Elastic Perspective’s suite of works, he says, now serves as an excellent introduction to the company. Pieces range from Secret Service, a hip-hop spin on Sergei Prokofiev’s balletic Romeo and Juliet score, to The Traviattle, a B-boy-style battle between the sexes set to the music of Giuseppe Verdi. From these early studies, Quijada has moved on to such larger creations as the multimedia duet between him and coartistic director Anne Plamondon, AV Input/Output, which debuted in Montreal last month. But even as his upstart company gets more ambitious, he aims to maintain the essential spirit of his hip-hop roots.

“The main thing for me is I’m engaging the audience—that it’s not watching this as a passive experience. So often you go and sit down and watch dance like it’s on a big TV screen. That goes back to the way I came to understand what dance was: it wasn’t something you came to watch; it was something you were always ready to do….Like you’d walk into a club and you wouldn’t even have time to take off your jacket and you’d be part of the circle, part of the crew.”

On this western tour, Quijada will be able to take Rubberbandance back home to where it all started. In early May, his troupe presents Elastic Perspective in an L.A. theatre for the first time.
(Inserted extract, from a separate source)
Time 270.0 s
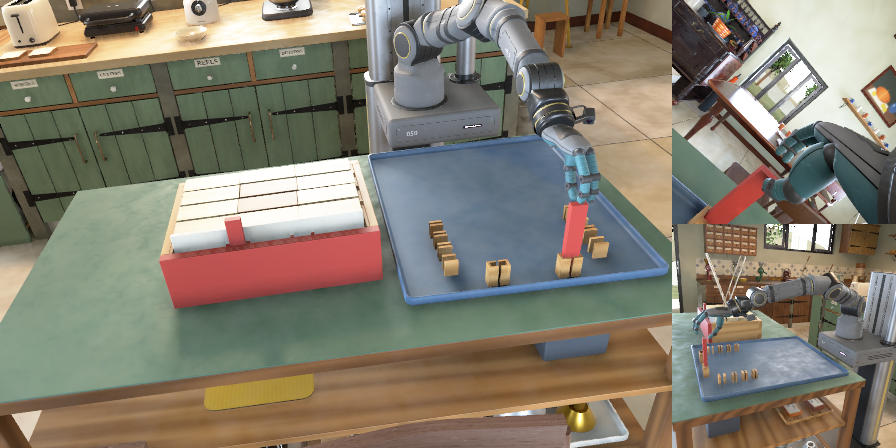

That has the artist thinking about how much the world of hip-hop has changed since he left there at 20. Hip-hop, after all, is a young, ever-changing art form. Quijada still tries to get out to the odd battle, and ends every one of his company’s warm-ups with an improvised hip-hop circle set to the now-old-school likes of KRS-One and A Tribe Called Quest. He recognizes he lived the life during a golden age of the art form.

“In ’94 or ’96, when I was a hip-hopper, deep into it, it was a subculture. Now it’s the culture—it’s mass culture. So a lot of the generation of dancers who have learned this have learned it in the studio. There’s been this big effort to legitimize and categorize and make the history as legitimate as possible. But as soon as you start trying to categorize what is what, the tendency is for it to become static, a museum piece. For me, as hip-hop culture evolves, it’s important to stay connected to my experiences in hip-hop.”

Vancouver audiences looking for recognizable B-boy bits in his work are well advised, then, to stop trying to spot the pops and the locks but rather watch the way the dancers present themselves. “So often in the formal dance world we’re at best posing and at worst hiding behind our dancing,” Quijada says, letting loose a little of the rebellious homeboy who still lurks behind the serious artist. “I want to get back to where dancing is you and you lay what you are on the floor.”